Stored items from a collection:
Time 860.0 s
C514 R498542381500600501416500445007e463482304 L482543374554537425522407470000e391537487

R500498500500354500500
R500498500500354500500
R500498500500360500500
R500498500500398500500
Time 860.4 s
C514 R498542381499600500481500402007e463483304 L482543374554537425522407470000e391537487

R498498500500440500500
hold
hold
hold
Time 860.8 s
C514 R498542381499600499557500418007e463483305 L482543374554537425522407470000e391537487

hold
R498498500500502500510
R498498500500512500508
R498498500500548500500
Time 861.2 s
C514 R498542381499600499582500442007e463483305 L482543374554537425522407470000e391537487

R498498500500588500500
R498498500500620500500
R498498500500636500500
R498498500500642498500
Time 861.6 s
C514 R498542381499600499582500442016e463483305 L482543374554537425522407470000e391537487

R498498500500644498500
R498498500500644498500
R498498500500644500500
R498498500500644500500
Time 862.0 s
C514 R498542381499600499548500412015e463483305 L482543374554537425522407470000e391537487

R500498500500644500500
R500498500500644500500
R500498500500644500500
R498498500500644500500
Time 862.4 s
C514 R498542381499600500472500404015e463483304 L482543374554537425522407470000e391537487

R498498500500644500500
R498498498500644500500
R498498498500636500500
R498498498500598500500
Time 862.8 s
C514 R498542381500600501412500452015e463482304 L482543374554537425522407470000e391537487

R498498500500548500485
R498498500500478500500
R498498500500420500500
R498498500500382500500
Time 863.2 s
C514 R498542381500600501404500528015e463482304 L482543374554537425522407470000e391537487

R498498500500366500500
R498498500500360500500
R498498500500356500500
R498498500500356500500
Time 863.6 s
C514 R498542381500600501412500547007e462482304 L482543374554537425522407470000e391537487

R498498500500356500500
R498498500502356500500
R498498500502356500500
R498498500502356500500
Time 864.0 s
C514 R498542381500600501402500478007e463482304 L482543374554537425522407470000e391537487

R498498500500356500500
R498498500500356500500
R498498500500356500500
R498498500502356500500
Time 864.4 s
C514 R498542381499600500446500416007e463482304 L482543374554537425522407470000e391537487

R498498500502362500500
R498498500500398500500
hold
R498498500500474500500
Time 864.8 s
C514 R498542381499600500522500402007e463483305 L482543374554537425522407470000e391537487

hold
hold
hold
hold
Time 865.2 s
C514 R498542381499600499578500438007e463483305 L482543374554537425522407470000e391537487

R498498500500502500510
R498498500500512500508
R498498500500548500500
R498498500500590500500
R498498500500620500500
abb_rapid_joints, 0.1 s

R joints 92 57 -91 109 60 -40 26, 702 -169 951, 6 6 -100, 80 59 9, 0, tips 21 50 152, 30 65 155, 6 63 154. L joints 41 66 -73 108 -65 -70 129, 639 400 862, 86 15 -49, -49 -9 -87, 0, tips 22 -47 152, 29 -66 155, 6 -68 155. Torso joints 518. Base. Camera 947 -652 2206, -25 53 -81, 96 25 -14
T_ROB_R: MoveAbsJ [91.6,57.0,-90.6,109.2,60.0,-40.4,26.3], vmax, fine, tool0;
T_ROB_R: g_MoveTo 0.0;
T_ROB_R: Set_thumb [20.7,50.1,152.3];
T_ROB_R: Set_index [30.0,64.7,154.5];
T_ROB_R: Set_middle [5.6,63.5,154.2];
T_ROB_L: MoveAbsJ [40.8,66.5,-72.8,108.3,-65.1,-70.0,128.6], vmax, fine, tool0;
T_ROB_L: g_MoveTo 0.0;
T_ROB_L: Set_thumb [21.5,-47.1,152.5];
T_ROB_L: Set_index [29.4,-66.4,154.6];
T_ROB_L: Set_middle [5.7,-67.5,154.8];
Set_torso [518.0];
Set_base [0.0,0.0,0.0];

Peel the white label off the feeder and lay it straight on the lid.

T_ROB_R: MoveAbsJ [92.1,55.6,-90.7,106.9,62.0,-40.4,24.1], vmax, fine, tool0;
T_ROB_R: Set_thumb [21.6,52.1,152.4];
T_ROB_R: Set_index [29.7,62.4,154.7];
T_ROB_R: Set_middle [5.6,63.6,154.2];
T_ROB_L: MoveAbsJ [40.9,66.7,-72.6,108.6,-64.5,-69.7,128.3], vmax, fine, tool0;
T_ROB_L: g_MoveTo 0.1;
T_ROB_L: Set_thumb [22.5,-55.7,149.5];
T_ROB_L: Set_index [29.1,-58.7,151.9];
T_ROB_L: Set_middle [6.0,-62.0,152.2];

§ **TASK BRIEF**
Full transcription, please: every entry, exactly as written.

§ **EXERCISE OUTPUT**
Time 860.0 s
C514 R498542381500600501416500445007e463482304 L482543374554537425522407470000e391537487

R500498500500354500500
R500498500500354500500
R500498500500360500500
R500498500500398500500
Time 860.4 s
C514 R498542381499600500481500402007e463483304 L482543374554537425522407470000e391537487

R498498500500440500500
hold
hold
hold
Time 860.8 s
C514 R498542381499600499557500418007e463483305 L482543374554537425522407470000e391537487

hold
R498498500500502500510
R498498500500512500508
R498498500500548500500
Time 861.2 s
C514 R498542381499600499582500442007e463483305 L482543374554537425522407470000e391537487

R498498500500588500500
R498498500500620500500
R498498500500636500500
R498498500500642498500
Time 861.6 s
C514 R498542381499600499582500442016e463483305 L482543374554537425522407470000e391537487

R498498500500644498500
R498498500500644498500
R498498500500644500500
R498498500500644500500
Time 862.0 s
C514 R498542381499600499548500412015e463483305 L482543374554537425522407470000e391537487

R500498500500644500500
R500498500500644500500
R500498500500644500500
R498498500500644500500
Time 862.4 s
C514 R498542381499600500472500404015e463483304 L482543374554537425522407470000e391537487

R498498500500644500500
R498498498500644500500
R498498498500636500500
R498498498500598500500
Time 862.8 s
C514 R498542381500600501412500452015e463482304 L482543374554537425522407470000e391537487

R498498500500548500485
R498498500500478500500
R498498500500420500500
R498498500500382500500
Time 863.2 s
C514 R498542381500600501404500528015e463482304 L482543374554537425522407470000e391537487

R498498500500366500500
R498498500500360500500
R498498500500356500500
R498498500500356500500
Time 863.6 s
C514 R498542381500600501412500547007e462482304 L482543374554537425522407470000e391537487

R498498500500356500500
R498498500502356500500
R498498500502356500500
R498498500502356500500
Time 864.0 s
C514 R498542381500600501402500478007e463482304 L482543374554537425522407470000e391537487

R498498500500356500500
R498498500500356500500
R498498500500356500500
R498498500502356500500
Time 864.4 s
C514 R498542381499600500446500416007e463482304 L482543374554537425522407470000e391537487

R498498500502362500500
R498498500500398500500
hold
R498498500500474500500
Time 864.8 s
C514 R498542381499600500522500402007e463483305 L482543374554537425522407470000e391537487

hold
hold
hold
hold
Time 865.2 s
C514 R498542381499600499578500438007e463483305 L482543374554537425522407470000e391537487

R498498500500502500510
R498498500500512500508
R498498500500548500500
R498498500500590500500
R498498500500620500500
abb_rapid_joints, 0.1 s

R joints 92 57 -91 109 60 -40 26, 702 -169 951, 6 6 -100, 80 59 9, 0, tips 21 50 152, 30 65 155, 6 63 154. L joints 41 66 -73 108 -65 -70 129, 639 400 862, 86 15 -49, -49 -9 -87, 0, tips 22 -47 152, 29 -66 155, 6 -68 155. Torso joints 518. Base. Camera 947 -652 2206, -25 53 -81, 96 25 -14
T_ROB_R: MoveAbsJ [91.6,57.0,-90.6,109.2,60.0,-40.4,26.3], vmax, fine, tool0;
T_ROB_R: g_MoveTo 0.0;
T_ROB_R: Set_thumb [20.7,50.1,152.3];
T_ROB_R: Set_index [30.0,64.7,154.5];
T_ROB_R: Set_middle [5.6,63.5,154.2];
T_ROB_L: MoveAbsJ [40.8,66.5,-72.8,108.3,-65.1,-70.0,128.6], vmax, fine, tool0;
T_ROB_L: g_MoveTo 0.0;
T_ROB_L: Set_thumb [21.5,-47.1,152.5];
T_ROB_L: Set_index [29.4,-66.4,154.6];
T_ROB_L: Set_middle [5.7,-67.5,154.8];
Set_torso [518.0];
Set_base [0.0,0.0,0.0];

Peel the white label off the feeder and lay it straight on the lid.

T_ROB_R: MoveAbsJ [92.1,55.6,-90.7,106.9,62.0,-40.4,24.1], vmax, fine, tool0;
T_ROB_R: Set_thumb [21.6,52.1,152.4];
T_ROB_R: Set_index [29.7,62.4,154.7];
T_ROB_R: Set_middle [5.6,63.6,154.2];
T_ROB_L: MoveAbsJ [40.9,66.7,-72.6,108.6,-64.5,-69.7,128.3], vmax, fine, tool0;
T_ROB_L: g_MoveTo 0.1;
T_ROB_L: Set_thumb [22.5,-55.7,149.5];
T_ROB_L: Set_index [29.1,-58.7,151.9];
T_ROB_L: Set_middle [6.0,-62.0,152.2];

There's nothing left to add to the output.